Yielding the following stats:

  • Ground speed: 12
  • Acceleration: 14
  • Miniturbo: 14
  • Weight: 10
  • Ground handling: 10

Kmeans algorithm

The kmeans algorithm is a clustering algorithm that allows to group the builds according to their stats. It returns the "centroids" of a set of clusters, which are the builds that are the closest to the mean of the builds in the cluster.

This ensures that the centroid is the most balanced build in the cluster, but it doesn't ensure that it's the best build overall.

The command to use this algorithm is:

python3 find_builds.py --limit 5 --k-means \
  --query-filters min_ground_speed=12 min_acceleration=12 min_miniturbo=5 \
  --ranking-attributes rank_acceleration=1 rank_miniturbo=1 \
  --query-sort sort_miniturbo=-1 sort_acceleration=-1 sort_ground_speed=-1 \
  --seed 42 \
  --markdown
id ground_speed water_speed air_speed antigravity_speed acceleration weight ground_handling water_handling air_handling antigravity_handling miniturbo on_road_traction off_road_traction invincibility driver vehicle tyre glider
56 12 14 13 10 13 10 13 11 10 12 14 10 12 11 Mario, Ludwig, Mii (medium) Pipe Frame Normal, Normal Blue Super Glider, Waddle Wing, Hylian Kite
1 12 14 14 13 12 10 11 9 12 11 14 10 11 10 Mario, Ludwig, Mii (medium) Standard Kart, The Duke Normal, Normal Blue Cloud Glider, Parachute, Flower Glider, Paper Glider
9136 13 17 16 11 13 12 10 8 7 9 13 10 9 10 Bowser, Morton Pipe Frame Roller, Azure Roller Super Glider, Waddle Wing, Hylian Kite
84 13 15 11 10 12 11 11 9 9 11 13 11 13 13 Mario, Ludwig, Mii (medium) Pipe Frame Off-Road, Retro Off-Road Super Glider, Waddle Wing, Hylian Kite
84 13 15 11 10 12 11 11 9 9 11 13 11 13 13 Mario, Ludwig, Mii (medium) Pipe Frame Off-Road, Retro Off-Road Super Glider, Waddle Wing, Hylian Kite

The best build according to the Kmeans algorithm is the one with the following build:

  • Driver: Mario, Ludwig, Mii (medium)
  • Vehicle: Pipe Frame
  • Tyre: Normal, Normal Blue
  • Glider: Super Glider, Waddle Wing, Hylian Kite

Yielding the following stats:

  • Ground speed: 12
  • Acceleration: 13
  • Miniturbo: 14
  • Weight: 10
  • Ground handling: 13

The code

The code used to create builds is all found in the find_builds.py file, while the code used to create the builds is in the create_builds.py file. In order to create the builds, you must run first the latter, then the former. A database containing the builds will be created in the main folder of the script.

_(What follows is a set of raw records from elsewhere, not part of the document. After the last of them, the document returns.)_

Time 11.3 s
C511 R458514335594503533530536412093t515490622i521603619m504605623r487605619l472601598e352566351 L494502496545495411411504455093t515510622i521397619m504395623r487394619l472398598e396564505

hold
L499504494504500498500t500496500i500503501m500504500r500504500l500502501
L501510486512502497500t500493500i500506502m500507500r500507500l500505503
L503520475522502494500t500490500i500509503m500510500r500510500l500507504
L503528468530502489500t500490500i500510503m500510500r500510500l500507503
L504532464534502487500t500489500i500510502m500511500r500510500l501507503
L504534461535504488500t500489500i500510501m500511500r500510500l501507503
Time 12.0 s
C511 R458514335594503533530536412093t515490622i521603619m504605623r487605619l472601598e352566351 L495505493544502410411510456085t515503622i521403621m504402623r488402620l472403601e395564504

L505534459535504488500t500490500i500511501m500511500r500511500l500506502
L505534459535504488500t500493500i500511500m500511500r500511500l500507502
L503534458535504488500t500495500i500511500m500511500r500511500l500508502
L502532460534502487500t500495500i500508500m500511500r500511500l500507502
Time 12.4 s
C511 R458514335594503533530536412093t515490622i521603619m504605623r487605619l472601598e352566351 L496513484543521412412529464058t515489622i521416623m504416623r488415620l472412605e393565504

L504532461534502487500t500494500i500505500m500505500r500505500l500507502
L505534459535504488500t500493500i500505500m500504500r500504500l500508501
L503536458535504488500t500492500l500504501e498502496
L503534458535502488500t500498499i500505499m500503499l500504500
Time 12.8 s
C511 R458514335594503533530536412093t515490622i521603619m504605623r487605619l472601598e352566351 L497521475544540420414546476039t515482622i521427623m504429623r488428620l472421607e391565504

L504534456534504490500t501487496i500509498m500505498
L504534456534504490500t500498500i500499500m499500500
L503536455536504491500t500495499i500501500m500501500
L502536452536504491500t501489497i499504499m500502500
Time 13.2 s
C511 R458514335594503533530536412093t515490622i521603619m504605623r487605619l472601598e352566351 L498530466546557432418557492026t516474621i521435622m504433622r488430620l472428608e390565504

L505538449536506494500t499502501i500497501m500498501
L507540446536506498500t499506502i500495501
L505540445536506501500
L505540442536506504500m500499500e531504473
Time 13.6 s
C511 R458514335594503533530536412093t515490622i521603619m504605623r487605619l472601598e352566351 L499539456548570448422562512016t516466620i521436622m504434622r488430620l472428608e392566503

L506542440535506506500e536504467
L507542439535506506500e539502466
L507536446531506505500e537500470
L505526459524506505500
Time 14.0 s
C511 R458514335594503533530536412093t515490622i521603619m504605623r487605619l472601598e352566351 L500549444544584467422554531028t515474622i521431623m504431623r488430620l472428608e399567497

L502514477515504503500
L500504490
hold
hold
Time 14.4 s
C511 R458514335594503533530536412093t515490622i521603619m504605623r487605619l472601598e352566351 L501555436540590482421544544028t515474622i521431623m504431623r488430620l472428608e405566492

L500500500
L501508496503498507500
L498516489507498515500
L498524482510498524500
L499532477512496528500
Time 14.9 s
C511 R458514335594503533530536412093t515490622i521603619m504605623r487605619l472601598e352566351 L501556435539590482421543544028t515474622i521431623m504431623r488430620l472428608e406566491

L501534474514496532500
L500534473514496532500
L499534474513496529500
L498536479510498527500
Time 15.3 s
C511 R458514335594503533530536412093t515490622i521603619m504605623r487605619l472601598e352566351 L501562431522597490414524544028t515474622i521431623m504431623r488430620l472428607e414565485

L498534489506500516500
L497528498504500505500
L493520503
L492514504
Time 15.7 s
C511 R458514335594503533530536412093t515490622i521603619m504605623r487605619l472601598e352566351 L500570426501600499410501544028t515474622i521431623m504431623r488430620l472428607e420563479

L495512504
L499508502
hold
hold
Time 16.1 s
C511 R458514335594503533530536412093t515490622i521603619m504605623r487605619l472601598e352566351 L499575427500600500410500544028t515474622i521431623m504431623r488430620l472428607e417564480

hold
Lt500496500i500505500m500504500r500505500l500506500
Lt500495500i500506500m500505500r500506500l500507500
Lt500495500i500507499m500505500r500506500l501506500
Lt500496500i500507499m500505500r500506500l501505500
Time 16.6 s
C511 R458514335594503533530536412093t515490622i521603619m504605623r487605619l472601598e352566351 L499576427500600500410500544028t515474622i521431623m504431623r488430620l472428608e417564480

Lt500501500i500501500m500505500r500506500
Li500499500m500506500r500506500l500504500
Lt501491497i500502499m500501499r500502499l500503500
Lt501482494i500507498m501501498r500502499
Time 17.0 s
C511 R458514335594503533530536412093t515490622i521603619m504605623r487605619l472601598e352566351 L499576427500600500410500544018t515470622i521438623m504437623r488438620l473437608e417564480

The minimum and maximum values, the sort order, the weights and the number of builds to be shown can be passed as attributes to the MK8DeluxeBuilds class. A list of available filters, sort orders, and weights can be found respectively in the available_filters, available_sort_orders and available_weights attributes of the MK8DeluxeBuilds class.

The future

In the foreseeable future, I plan to add:

  • Tests (I know, I know)
  • A simple web interface, to make the data more accessible to everyone
  • A more informed and sensible way to set the weights and the filters
    • I could even try to simulate the circuits

Credits

The code is distributed under the MIT license.